An emotional journey

At the age of 38, Moe mother of three ‘Jane’ realised the pitfalls of her biological clock.

When her second husband wanted a child, Jane found herself searching for an egg donor, but not before hurtling down an emotionally traumatic path of disappointment and heartbreak.

Her fallopian tubes had “inexplicably” warped, preventing any chance of semen meeting embryo, while her eggs had lost their fertile qualities;.

After natural conception with her husband failed, Jane looked to in vitro fertilisation (IVF).

A number of years and “over $100,000” later, she fell pregnant in 2007, but lost the baby at seven weeks.

“To go through five years of IVF and finally get pregnant, then to lose it at seven weeks; it causes enormous emotional strain. I just wanted to crawl into bed and cry with my husband,” Jane said.

It was then she realised something was obviously wrong.

In 2010, a $10,000 egg quality test pinpointed one potentially fertile egg out of 25, which was fertilised through IVF.

Again, Jane miscarried a few weeks later.

“You’ve got this hope that is all of a sudden shattered; the emotional roller coaster was unbelievable,” Jane said.
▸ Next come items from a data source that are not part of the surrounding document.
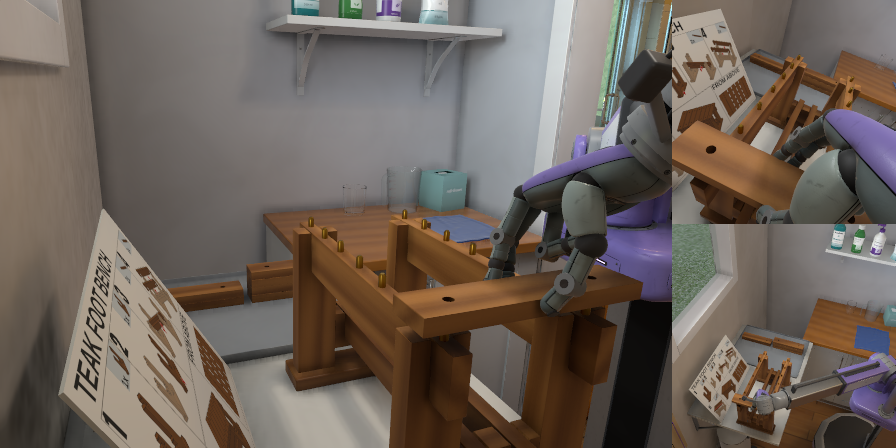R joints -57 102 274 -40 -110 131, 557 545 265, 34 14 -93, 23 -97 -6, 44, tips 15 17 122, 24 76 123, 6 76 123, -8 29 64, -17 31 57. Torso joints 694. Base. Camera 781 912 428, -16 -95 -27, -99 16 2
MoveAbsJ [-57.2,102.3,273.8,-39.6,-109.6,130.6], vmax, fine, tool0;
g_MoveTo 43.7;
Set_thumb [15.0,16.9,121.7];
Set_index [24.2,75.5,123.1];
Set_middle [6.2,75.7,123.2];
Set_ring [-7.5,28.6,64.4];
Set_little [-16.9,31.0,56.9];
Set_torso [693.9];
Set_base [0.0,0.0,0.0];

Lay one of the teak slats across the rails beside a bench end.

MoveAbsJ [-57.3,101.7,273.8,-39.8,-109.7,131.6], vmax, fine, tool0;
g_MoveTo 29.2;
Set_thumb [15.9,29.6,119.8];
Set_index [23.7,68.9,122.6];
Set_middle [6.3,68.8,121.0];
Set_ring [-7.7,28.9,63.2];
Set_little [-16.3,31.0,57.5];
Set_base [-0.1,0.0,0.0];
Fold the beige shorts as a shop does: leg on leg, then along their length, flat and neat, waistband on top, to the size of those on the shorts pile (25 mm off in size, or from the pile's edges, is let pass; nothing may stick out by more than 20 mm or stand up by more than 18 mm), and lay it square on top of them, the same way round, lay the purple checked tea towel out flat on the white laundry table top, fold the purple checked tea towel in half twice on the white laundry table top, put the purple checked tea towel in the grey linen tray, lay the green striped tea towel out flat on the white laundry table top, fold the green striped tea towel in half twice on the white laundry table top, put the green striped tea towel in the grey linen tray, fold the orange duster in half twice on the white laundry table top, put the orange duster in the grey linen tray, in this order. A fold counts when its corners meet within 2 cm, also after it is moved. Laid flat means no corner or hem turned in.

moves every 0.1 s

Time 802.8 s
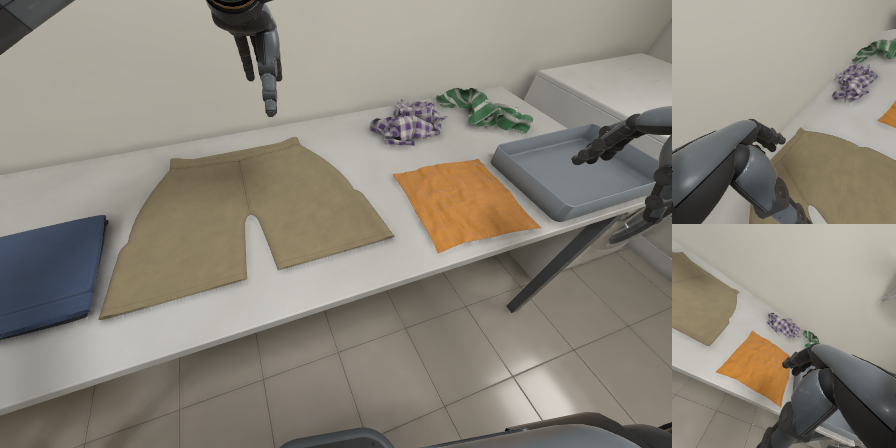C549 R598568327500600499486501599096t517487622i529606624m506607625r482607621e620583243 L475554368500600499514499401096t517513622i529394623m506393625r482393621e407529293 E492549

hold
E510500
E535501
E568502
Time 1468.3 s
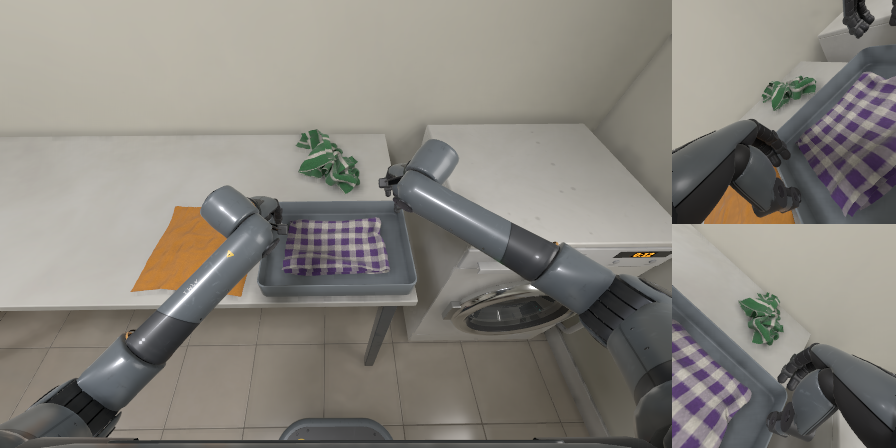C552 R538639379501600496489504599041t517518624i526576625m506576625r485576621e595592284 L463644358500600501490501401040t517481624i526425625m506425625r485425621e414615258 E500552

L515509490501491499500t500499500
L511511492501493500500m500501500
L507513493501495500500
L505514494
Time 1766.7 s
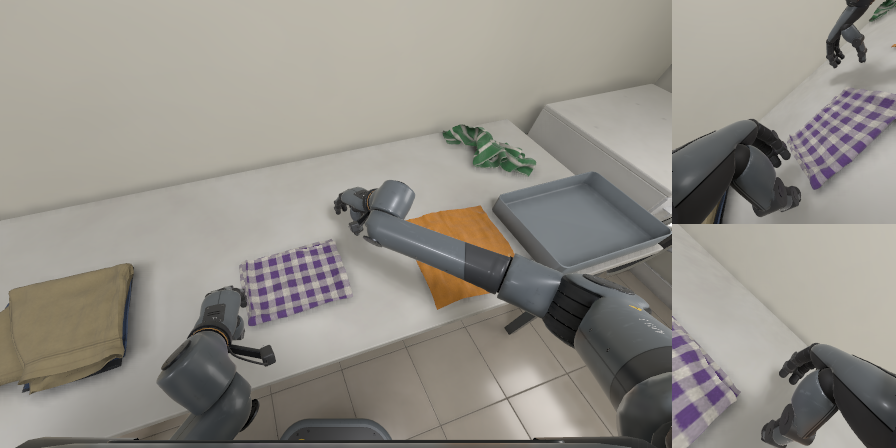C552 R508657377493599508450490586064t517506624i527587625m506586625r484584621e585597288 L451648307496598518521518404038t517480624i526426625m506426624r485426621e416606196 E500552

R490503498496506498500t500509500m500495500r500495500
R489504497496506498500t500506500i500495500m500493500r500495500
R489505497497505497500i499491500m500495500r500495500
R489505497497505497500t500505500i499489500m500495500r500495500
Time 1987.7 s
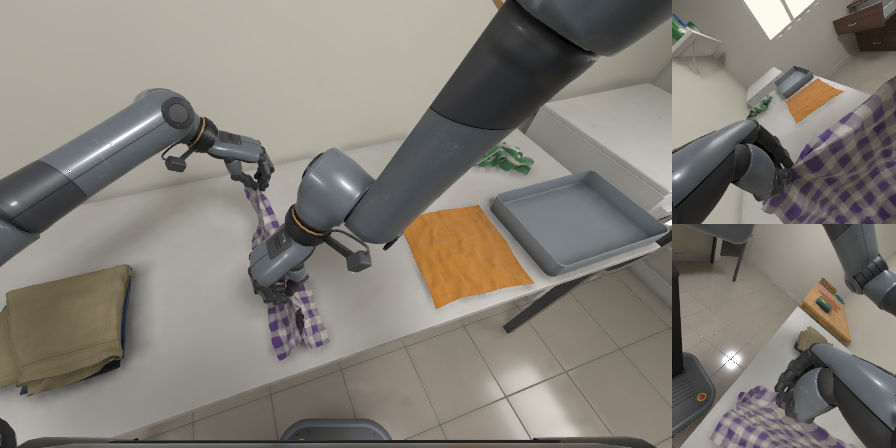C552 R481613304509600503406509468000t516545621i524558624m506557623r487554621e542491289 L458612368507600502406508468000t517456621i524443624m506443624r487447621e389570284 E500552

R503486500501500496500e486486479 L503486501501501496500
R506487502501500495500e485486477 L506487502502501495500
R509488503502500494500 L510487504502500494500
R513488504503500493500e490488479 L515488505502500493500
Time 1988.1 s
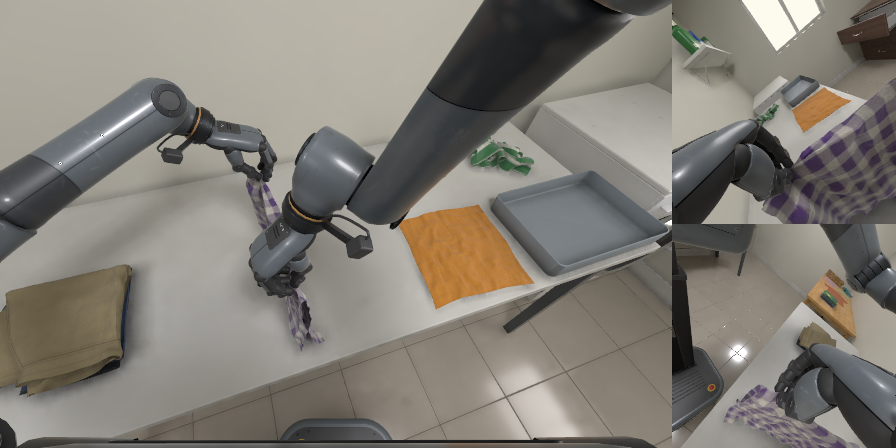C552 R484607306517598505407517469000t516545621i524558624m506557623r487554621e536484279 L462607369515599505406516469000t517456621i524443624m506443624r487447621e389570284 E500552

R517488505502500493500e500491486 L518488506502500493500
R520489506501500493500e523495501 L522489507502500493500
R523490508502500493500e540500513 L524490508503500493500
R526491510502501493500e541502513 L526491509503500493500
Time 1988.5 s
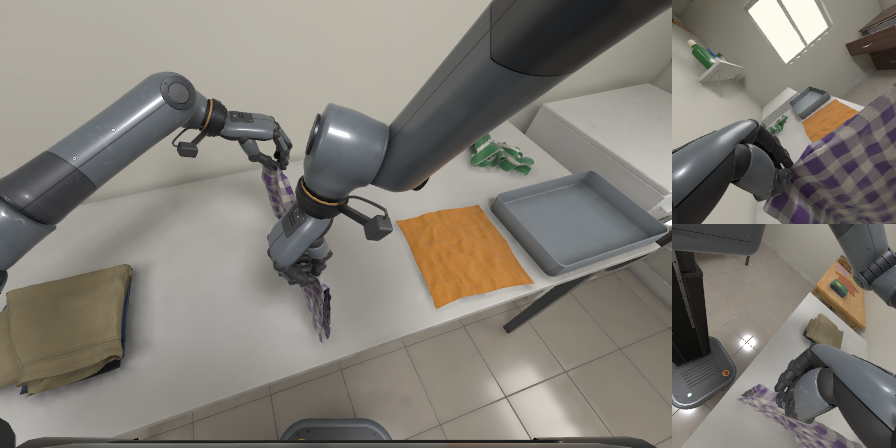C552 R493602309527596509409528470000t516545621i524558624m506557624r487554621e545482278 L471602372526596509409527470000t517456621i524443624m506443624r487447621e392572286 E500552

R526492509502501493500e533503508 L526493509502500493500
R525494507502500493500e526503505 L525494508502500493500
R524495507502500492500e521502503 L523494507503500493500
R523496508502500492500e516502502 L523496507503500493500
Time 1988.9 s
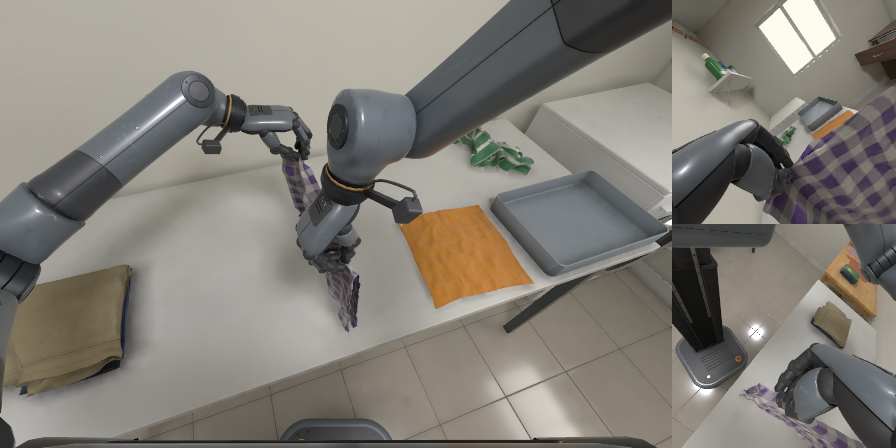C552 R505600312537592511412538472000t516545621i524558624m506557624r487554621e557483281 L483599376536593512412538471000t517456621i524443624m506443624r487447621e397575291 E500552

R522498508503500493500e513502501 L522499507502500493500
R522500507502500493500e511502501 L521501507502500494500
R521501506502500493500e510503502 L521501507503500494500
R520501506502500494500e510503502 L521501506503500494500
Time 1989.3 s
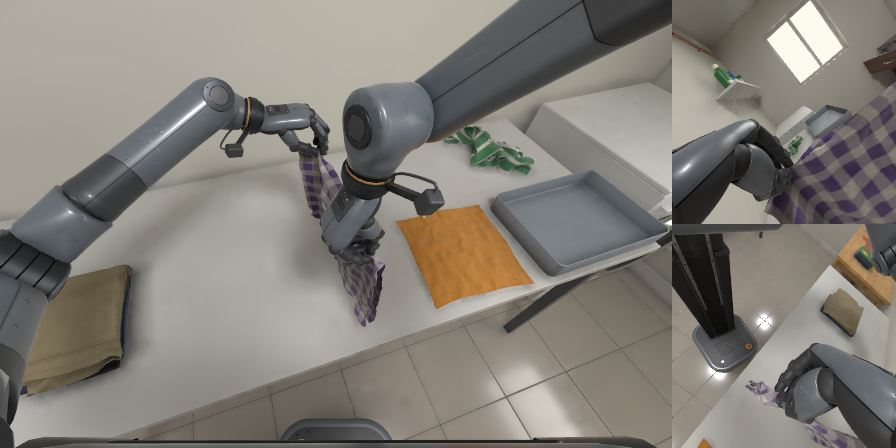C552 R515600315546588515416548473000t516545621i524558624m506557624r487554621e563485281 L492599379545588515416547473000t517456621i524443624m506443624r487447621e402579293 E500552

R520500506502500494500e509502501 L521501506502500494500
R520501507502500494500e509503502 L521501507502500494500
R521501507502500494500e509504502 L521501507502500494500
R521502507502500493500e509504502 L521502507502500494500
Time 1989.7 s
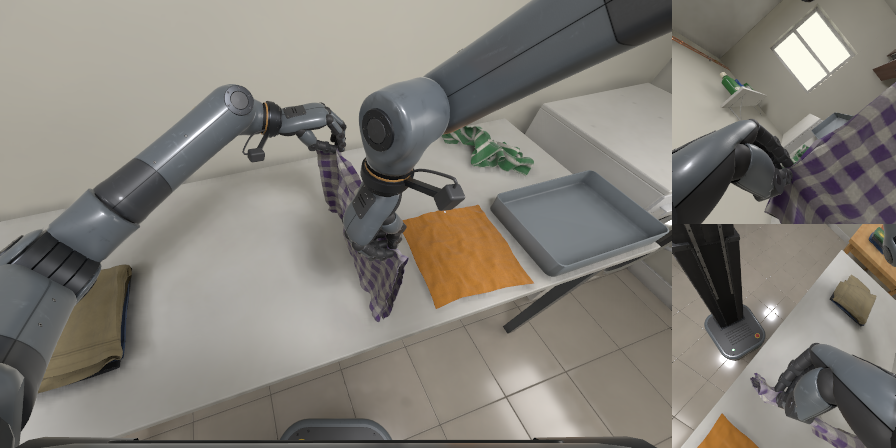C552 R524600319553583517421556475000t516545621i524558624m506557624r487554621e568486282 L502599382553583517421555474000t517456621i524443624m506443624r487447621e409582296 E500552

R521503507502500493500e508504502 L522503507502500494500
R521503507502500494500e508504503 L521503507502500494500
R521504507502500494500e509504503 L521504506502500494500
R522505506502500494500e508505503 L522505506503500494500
“Nothing’s sure in life, but if you get excited and it all falls down; when you do that repeatedly, it completely drains you.”

It was after experts advised working with her own embryos was “pointless” and “money down the drain” that sourcing an egg donor was considered by the couple.

While it became apparent the decision to accept someone else’s embryo was inevitable, the journey was far from complete, and Jane quickly realised the complicated and emotional ramifications of bringing another woman into the equation.

“We really had to seriously look at how we were to go about it. You’ll see today some split families created by the emotional trauma of one family mixed in with another,” Jane said.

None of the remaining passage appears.